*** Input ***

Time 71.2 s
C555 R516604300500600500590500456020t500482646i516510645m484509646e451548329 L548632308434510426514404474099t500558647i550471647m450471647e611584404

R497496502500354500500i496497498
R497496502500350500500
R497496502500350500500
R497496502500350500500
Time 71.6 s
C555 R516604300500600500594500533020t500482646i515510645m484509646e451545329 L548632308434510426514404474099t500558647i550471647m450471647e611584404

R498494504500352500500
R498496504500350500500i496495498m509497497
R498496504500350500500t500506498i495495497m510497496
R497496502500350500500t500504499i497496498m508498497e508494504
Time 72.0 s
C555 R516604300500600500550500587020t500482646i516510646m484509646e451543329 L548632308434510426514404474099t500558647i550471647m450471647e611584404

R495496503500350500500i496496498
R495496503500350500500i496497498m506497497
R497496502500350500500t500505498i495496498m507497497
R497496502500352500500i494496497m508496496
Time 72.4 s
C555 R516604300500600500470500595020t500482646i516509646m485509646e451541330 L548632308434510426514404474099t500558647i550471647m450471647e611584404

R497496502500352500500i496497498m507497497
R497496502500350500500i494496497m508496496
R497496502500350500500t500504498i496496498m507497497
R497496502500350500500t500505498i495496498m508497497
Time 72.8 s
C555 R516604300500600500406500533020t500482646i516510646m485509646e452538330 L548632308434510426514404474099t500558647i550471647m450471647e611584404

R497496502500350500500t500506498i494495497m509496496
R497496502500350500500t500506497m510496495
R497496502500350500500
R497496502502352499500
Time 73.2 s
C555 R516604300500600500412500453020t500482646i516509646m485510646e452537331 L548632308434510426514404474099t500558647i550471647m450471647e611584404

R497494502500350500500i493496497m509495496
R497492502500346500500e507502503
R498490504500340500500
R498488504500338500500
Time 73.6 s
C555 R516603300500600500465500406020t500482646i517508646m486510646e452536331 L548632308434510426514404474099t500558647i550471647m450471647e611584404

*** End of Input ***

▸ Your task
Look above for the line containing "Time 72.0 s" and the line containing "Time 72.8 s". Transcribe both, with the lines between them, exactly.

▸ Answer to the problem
Time 72.0 s
C555 R516604300500600500550500587020t500482646i516510646m484509646e451543329 L548632308434510426514404474099t500558647i550471647m450471647e611584404

R495496503500350500500i496496498
R495496503500350500500i496497498m506497497
R497496502500350500500t500505498i495496498m507497497
R497496502500352500500i494496497m508496496
Time 72.4 s
C555 R516604300500600500470500595020t500482646i516509646m485509646e451541330 L548632308434510426514404474099t500558647i550471647m450471647e611584404

R497496502500352500500i496497498m507497497
R497496502500350500500i494496497m508496496
R497496502500350500500t500504498i496496498m507497497
R497496502500350500500t500505498i495496498m508497497
Time 72.8 s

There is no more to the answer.